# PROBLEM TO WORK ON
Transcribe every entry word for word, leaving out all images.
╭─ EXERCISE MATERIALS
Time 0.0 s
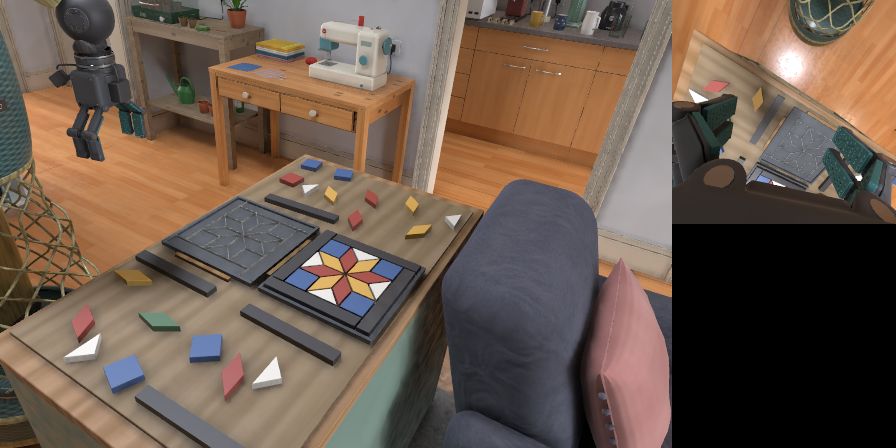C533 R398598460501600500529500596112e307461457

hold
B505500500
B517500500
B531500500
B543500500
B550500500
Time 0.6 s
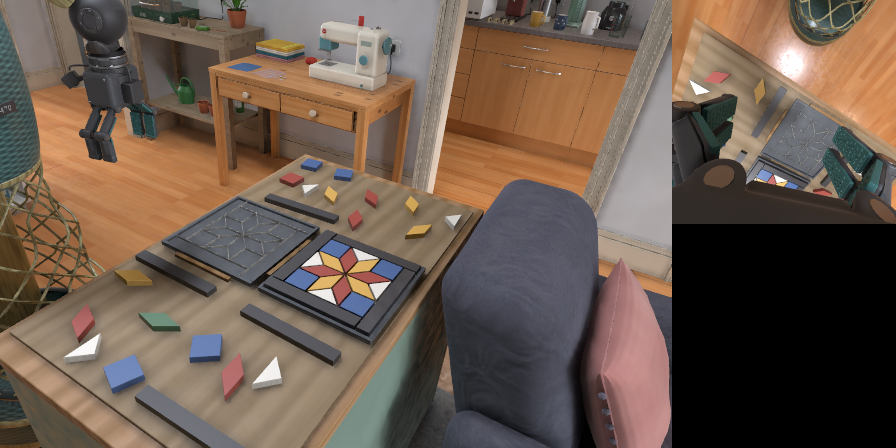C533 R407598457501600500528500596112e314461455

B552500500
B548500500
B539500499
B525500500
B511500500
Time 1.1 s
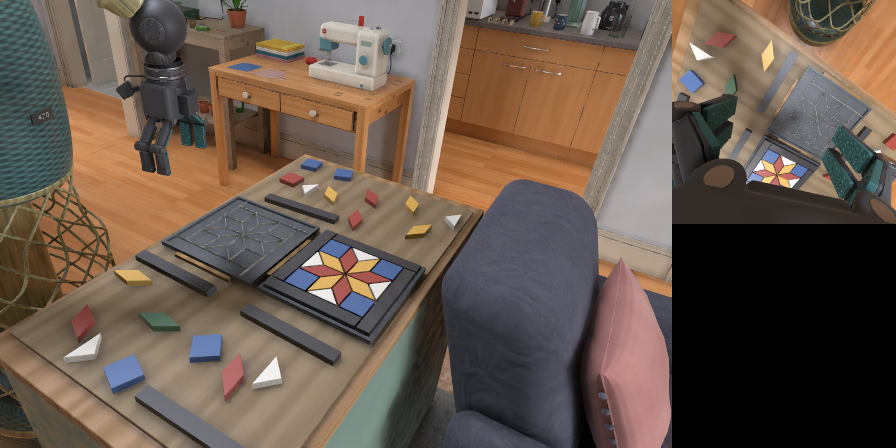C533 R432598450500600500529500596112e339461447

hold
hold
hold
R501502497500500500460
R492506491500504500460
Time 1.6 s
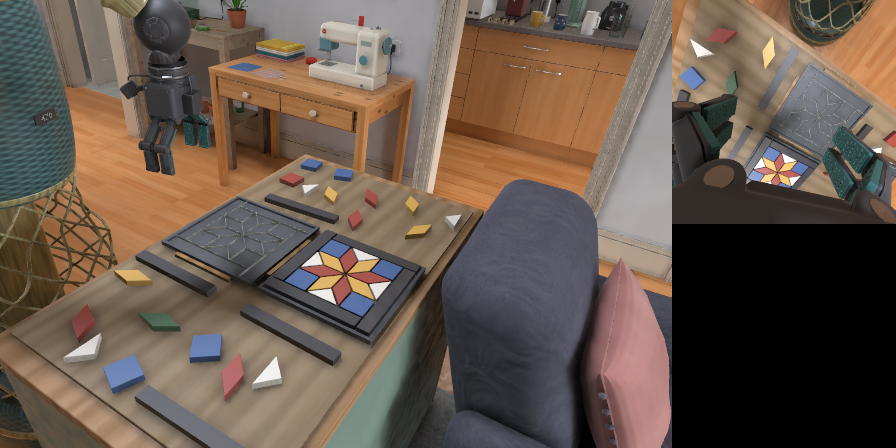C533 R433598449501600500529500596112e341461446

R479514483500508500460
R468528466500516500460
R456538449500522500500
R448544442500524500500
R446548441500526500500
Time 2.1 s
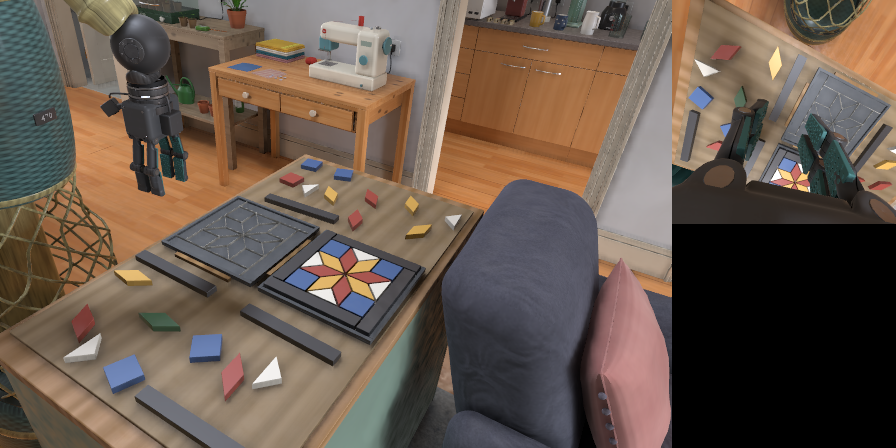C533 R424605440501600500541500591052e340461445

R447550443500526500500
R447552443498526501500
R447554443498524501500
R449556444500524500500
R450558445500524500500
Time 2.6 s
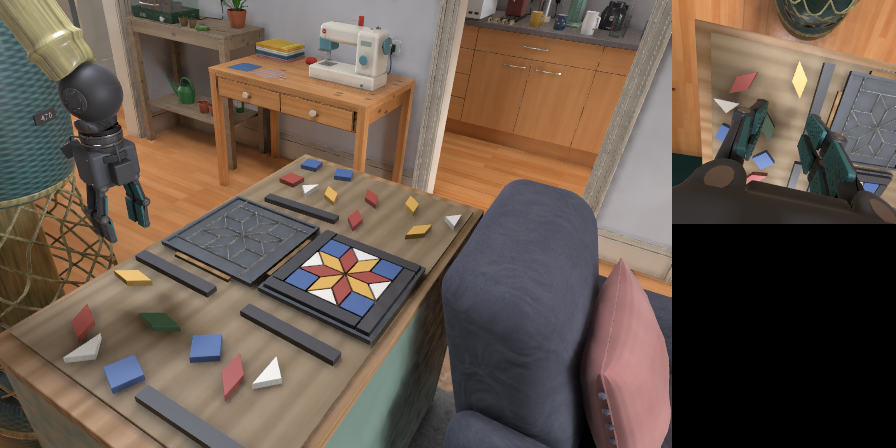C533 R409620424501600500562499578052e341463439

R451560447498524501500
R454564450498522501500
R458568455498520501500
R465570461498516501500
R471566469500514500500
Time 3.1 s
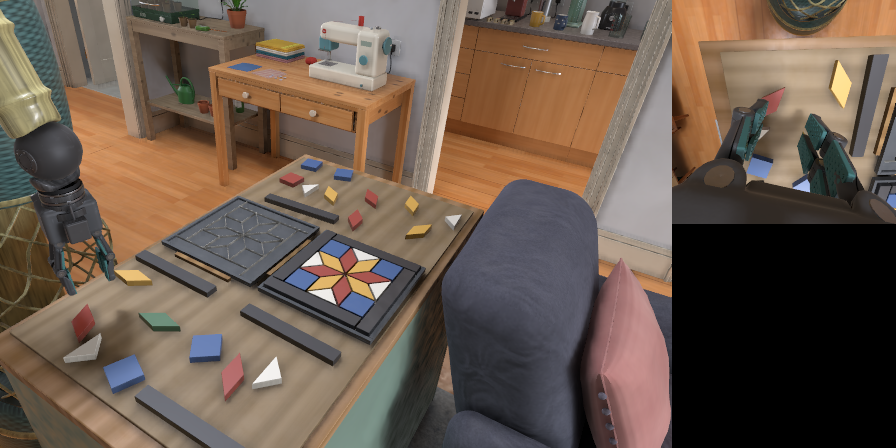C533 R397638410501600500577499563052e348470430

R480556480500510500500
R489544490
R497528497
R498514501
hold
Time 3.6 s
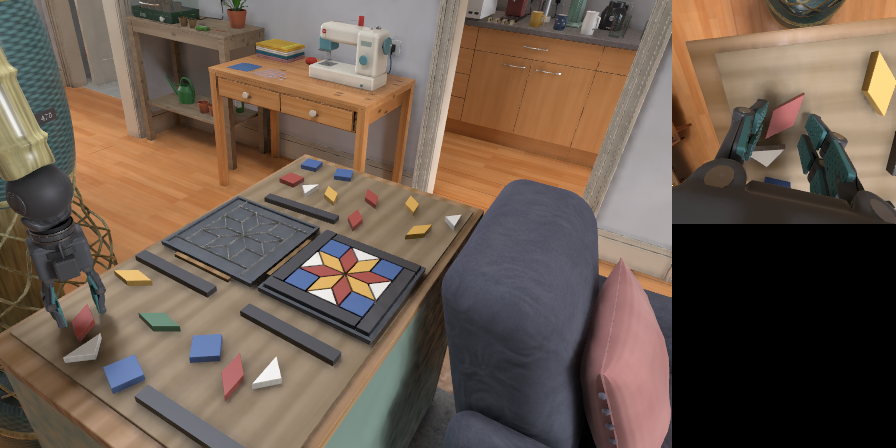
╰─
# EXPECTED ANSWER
Time 0.0 s
C533 R398598460501600500529500596112e307461457

hold
B505500500
B517500500
B531500500
B543500500
B550500500
Time 0.6 s
C533 R407598457501600500528500596112e314461455

B552500500
B548500500
B539500499
B525500500
B511500500
Time 1.1 s
C533 R432598450500600500529500596112e339461447

hold
hold
hold
R501502497500500500460
R492506491500504500460
Time 1.6 s
C533 R433598449501600500529500596112e341461446

R479514483500508500460
R468528466500516500460
R456538449500522500500
R448544442500524500500
R446548441500526500500
Time 2.1 s
C533 R424605440501600500541500591052e340461445

R447550443500526500500
R447552443498526501500
R447554443498524501500
R449556444500524500500
R450558445500524500500
Time 2.6 s
C533 R409620424501600500562499578052e341463439

R451560447498524501500
R454564450498522501500
R458568455498520501500
R465570461498516501500
R471566469500514500500
Time 3.1 s
C533 R397638410501600500577499563052e348470430

R480556480500510500500
R489544490
R497528497
R498514501
hold
Time 3.6 s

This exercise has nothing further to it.